Locks and modularity

When designing a system we desire clean abstractions and good modularity. We'd like a caller not to have to know how a callee implements a particular function. We'd like to hide locking behavior in this way -- for example, it would be nice if the lock on each file-system inode was the private business of methods on inodes.

It turns out it's hard to use locks in a modular way. Two problems come up that require non-modular global knowledge: multi-module invariants and deadlock.

First, multi-module invariants. You could imagine the code implementing directories exporting various operations like dir_lookup(d, name), dir_add(d, name, inumber), and dir_del(d, name). These directory operations would each acquire the lock on d, do their work, and release the lock. Then higher-level code could implement operations like moving a file from one directory to another (one case of the UNIX rename() system call):

move(olddir, oldname, newdir, newname){
  inumber = dir_lookup(olddir, oldname)
  dir_del(olddir, oldname)
  dir_add(newdir, newname, inumber)
}
This code is pleasingly simple, but has a number of problems. One of them is that there's a period of time when the file is visible in neither directory. Fixing that, sadly, seems to require that the directory locks not be hidden inside the dir_ operations, thus:
move(olddir, oldname, newdir, newname){
  acquire(olddir.lock)
  acquire(newdir.lock)
  inumber = dir_lookup(olddir, oldname)
  dir_del(olddir, oldname)
  dir_add(newdir, newname, inumber)
  release(newdir.lock)
  release(olddir.lock)
}

The above code is ugly in that it exposes the implementation of directories to move(), but (if all you have is locks) you have to do it this way.

The second big problem is deadlock. Notice that move() holds two locks. What would happen if one process called move(dirA, ..., dir B, ...) while another process called move(dirB, ..., dir A, ...)?

In an operating system the usual solution is to avoid deadlocks by establishing an order on all locks and making sure that every thread acquires its locks in that order. For the file system the rule might be to lock the directory with the lowest inode first. Picking and obeying the order on all locks requires that modules make public their locking behavior, and requires them to know about other module's locking. This can be painful and error-prone.

Fine-grained locks usually make both of these problems worse.

Some terms

Locks are a way to implement "mutual exclusion", which is the property that only one CPU at a time can be executing a certain piece of code. This is also called "isolation atomicity".

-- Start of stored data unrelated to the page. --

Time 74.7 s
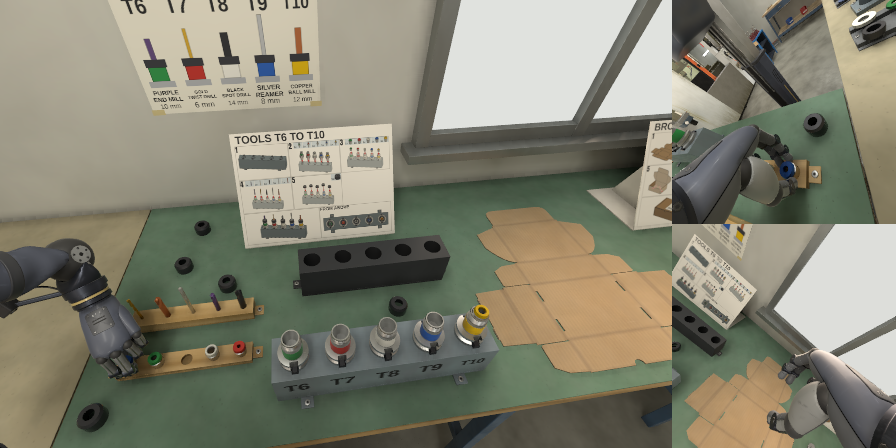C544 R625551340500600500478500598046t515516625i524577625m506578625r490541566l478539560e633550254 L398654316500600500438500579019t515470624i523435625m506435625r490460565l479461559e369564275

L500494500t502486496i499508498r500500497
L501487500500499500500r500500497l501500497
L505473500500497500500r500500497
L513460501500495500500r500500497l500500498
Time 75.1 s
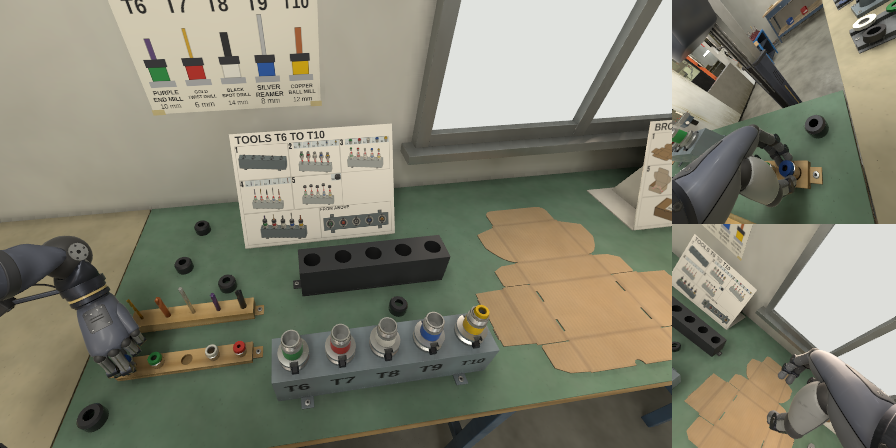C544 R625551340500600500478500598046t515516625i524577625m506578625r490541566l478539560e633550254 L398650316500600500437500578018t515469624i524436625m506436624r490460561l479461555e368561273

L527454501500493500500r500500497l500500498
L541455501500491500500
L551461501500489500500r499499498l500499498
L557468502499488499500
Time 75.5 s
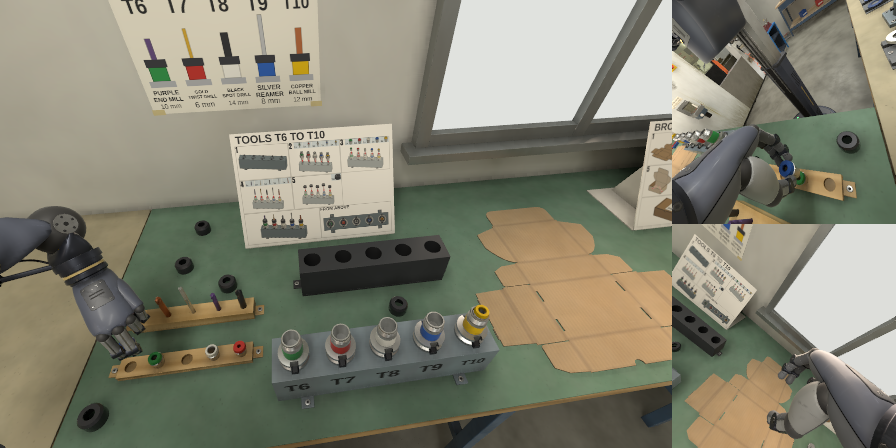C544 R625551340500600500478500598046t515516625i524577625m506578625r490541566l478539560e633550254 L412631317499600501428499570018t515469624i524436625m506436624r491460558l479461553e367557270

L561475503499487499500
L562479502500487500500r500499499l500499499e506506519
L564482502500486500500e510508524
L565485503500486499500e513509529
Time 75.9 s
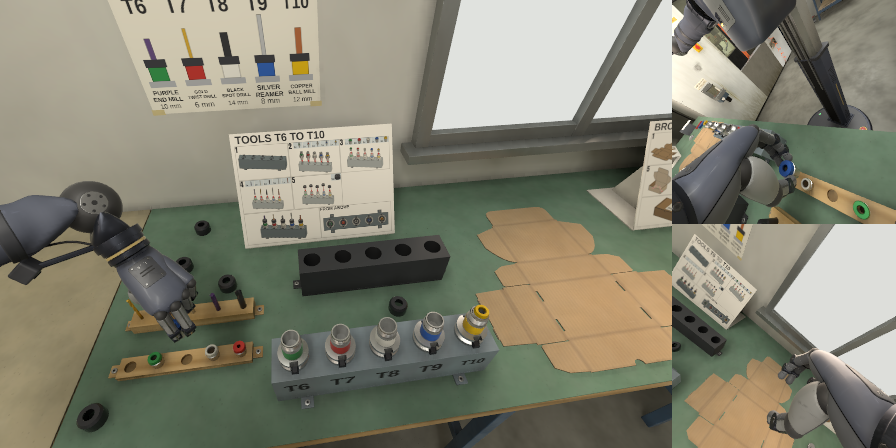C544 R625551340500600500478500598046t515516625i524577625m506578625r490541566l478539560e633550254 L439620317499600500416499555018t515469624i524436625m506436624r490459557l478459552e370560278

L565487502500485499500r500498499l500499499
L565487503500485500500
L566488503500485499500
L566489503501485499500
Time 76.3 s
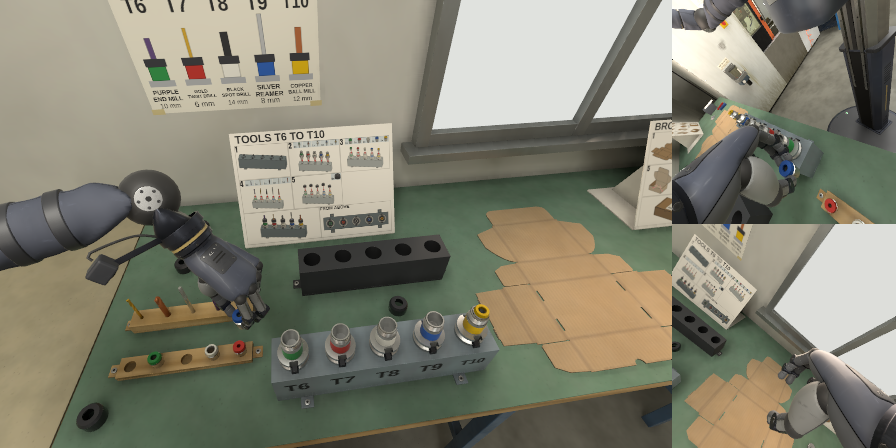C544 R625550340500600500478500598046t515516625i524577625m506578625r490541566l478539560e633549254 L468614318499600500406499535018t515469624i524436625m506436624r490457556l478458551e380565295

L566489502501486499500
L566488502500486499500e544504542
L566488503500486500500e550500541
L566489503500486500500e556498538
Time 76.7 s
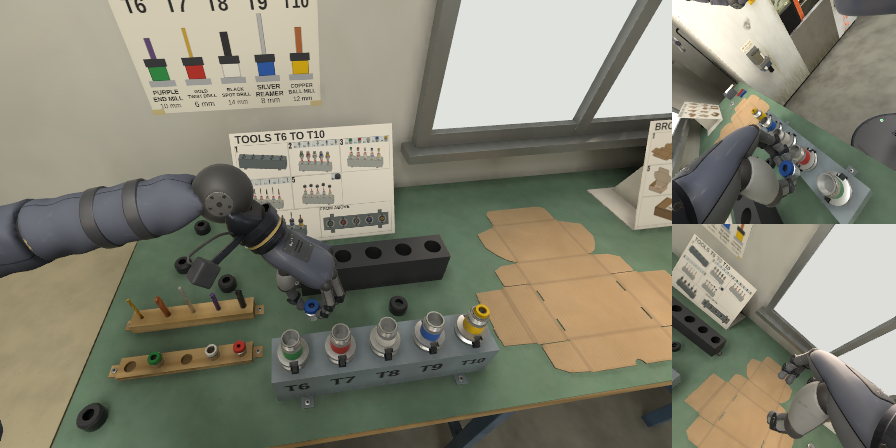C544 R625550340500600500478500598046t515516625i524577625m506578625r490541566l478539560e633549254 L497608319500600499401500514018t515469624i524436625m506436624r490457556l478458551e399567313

The code between an acquire() and a release() is sometimes called a "critical section."

The more general idea of ensuring one thread waits for another when neccessary for correctness is called "coordination." People have invented a huge number of coordination primitives; locks are just one example, which we use because they are simple. We'll see some more coordination primitives next.

Spin Lock Subtleties

The xchg R,M instruction is expensive because it usually involves a bus transaction, to ensure that the read and write both happen atomically. Here is a computer system diagram to explain this better:
                           -------------
                          | Main Memory |  (containing l->locked)
                           -------------
                                  |
                                  |
        --------|-----------------|----------------|------
        --------|-----------------|----------------|------   Bus
        --------|-----------------|----------------|------
                |                                  |
                |                                  |
              cache0                             cache1
             --------                           --------
             | CPU0 |                           | CPU1 |
             --------                           --------
Each CPU usually has a private L1 cache. Consistency between the caches is maintained using a "cache coherence protocol", whereby the system ensures that each memory location has only one valid value at any time.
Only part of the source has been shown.